El profesor Snape quedó observándola fijamente con la boca levemente abierta y una expresión de puro asombro en sus rostro. Sí, ella ya había supuesto que la respuesta que tenía no sería la que hubiera estado esperando pero él había insistido en conocerla. Si en verdad lo conocía como creía, no había duda que aparentaría indiferencia, intentando no mostrarse débil ante esto. Y, precisamente, así sucedió. Lo vio apretar los labios y apartar los ojos rápidamente. Sintió la urgente necesidad de acercársele y abrazarlo a él también, pero no lo haría porque sabía que él no lo permitiría, sería capaz incluso de lanzarle una maldición si ella hacía tal cosa, por lo que colocó sus manos detrás de su espalda y entrelazó sus manos conteniéndose.

-No le diré a nadie- repitió con cierta timidez- Se lo prometí.

Severus le dio la espalda y se encaminó hacia su escritorio asintiendo levemente con la cabeza.

-Será mejor que comience, Granger.- lo escuchó decir ella- No quiero esperar toda la noche.

-Pero, señor…

-¡¿Qué?- preguntó volteándose con una mirada llena de desprecio.

Hermione retrocedió algo asustada. Habían sido muchas las veces que él la había insultado pero jamás había visto aquel brillo terrorífico. Una parte de ella le decía que no era más que el miedo el que lo hacía actuar de esa manera pero no iba a presionarlo de ningún modo porque, después de todo, él seguía siendo su profesor.

-Usted no me dijo lo que tengo que hacer- le contestó tímidamente.

Severus cerró los ojos lentamente y suspiró. Las fracciones de su rostro parecieron relajarse un poco. Volvió a abrirlos y se encontró con la mirada tímida de su alumna.

-Debe…- titubeó porque en realidad no había pensado en nada.

Hermione posó sus ojos alrededor del despacho y vio que en una de las esquinas había unos cuantos calderos sucios.

-¿Tengo que limpiar eso?- preguntó.

Severus siguió la mirada y rápidamente habló.

-Sí, exactamente. Límpielos sin magia yo estaré corrigiendo unos trabajos.

Sin más se fue hacia su escritorio y comenzó a hacer lo que había dicho. Hermione lo miró algo preocupada.

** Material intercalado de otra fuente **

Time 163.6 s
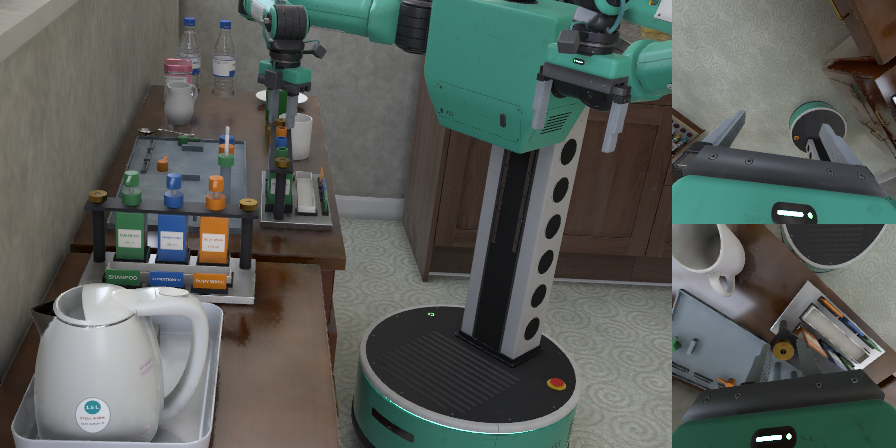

Ni siquiera le había pedido que le entregase su varita.

-Señor…- lo llamó de nuevo.

-¿Ahora qué quiere, Granger? ¿Acaso no puede hacer algo tan simple como limpiar unos cuantos calderos? Es una vergüenza…

-Yo sólo quería preguntarle con qué limpio porque no tengo nada- explicó.

Severus se sintió el imbécil más grande del planeta. ¿Qué rayos le sucedía? ¿Por qué actuaba de esa manera tan idiota sin darse cuenta de esas mínimas cosas? Sin decir nada, se levantó y fue hasta una de las puertas que tenía más allá y buscó lo que necesitaba. Se lo entregó a Hermione y volvió a su sitio sin siquiera mirarla.

Estuvo alrededor de dos horas limpiando en silencio sintiendo nada más que la pluma de Snape sobre el pergamino. Cada tanto lanzaba una mirada hacia él y lo veía inclinado, leyendo y cada vez que lo molestaba algo escrito resoplaba suavemente como si no pudiera creer que los alumnos fueran tan ignorantes como para escribir aquello. Esto robó unas cuantas sonrisas a Hermione que por supuesto él no vio. Cuando terminó se levantó y se acercó a él.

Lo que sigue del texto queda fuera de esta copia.